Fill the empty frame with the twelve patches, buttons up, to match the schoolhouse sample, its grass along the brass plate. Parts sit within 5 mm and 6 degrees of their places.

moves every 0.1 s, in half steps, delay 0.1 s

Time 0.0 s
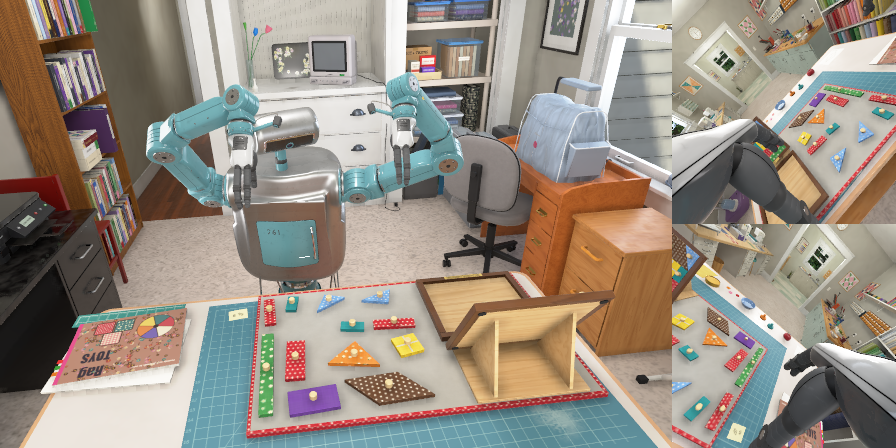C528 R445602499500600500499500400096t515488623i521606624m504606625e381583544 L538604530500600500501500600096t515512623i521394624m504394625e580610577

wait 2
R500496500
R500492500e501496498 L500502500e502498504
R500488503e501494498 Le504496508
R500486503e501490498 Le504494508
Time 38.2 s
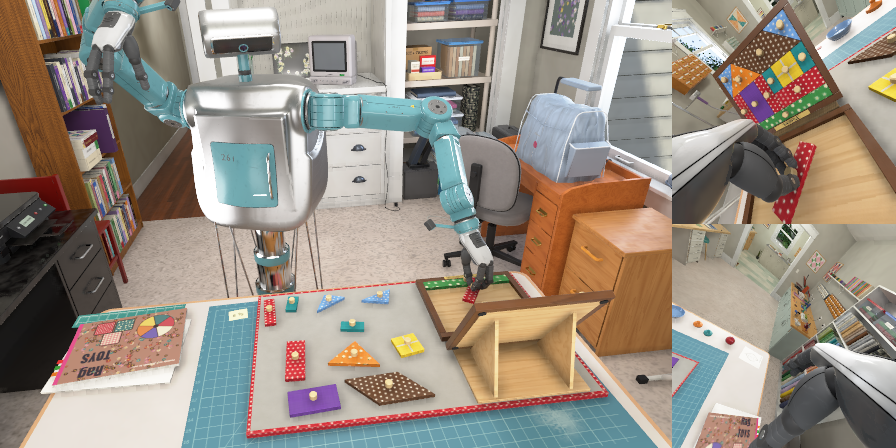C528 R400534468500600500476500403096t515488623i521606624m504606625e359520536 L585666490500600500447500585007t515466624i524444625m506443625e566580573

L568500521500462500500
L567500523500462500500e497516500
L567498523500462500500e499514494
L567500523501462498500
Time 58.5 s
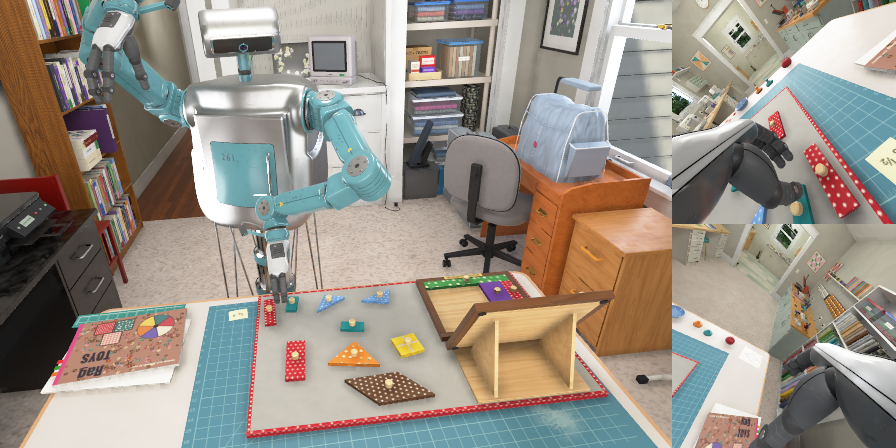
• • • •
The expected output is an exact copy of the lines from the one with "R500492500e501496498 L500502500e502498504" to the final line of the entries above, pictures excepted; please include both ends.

R500492500e501496498 L500502500e502498504
R500488503e501494498 Le504496508
R500486503e501490498 Le504494508
Time 38.2 s
C528 R400534468500600500476500403096t515488623i521606624m504606625e359520536 L585666490500600500447500585007t515466624i524444625m506443625e566580573

L568500521500462500500
L567500523500462500500e497516500
L567498523500462500500e499514494
L567500523501462498500
Time 58.5 s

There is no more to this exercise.